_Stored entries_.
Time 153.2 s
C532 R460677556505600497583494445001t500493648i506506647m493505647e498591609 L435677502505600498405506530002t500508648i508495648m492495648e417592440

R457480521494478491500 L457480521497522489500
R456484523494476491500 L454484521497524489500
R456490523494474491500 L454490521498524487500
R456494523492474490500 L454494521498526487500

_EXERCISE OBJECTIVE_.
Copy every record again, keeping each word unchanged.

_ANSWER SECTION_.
Time 153.2 s
C532 R460677556505600497583494445001t500493648i506506647m493505647e498591609 L435677502505600498405506530002t500508648i508495648m492495648e417592440

R457480521494478491500 L457480521497522489500
R456484523494476491500 L454484521497524489500
R456490523494474491500 L454490521498524487500
R456494523492474490500 L454494521498526487500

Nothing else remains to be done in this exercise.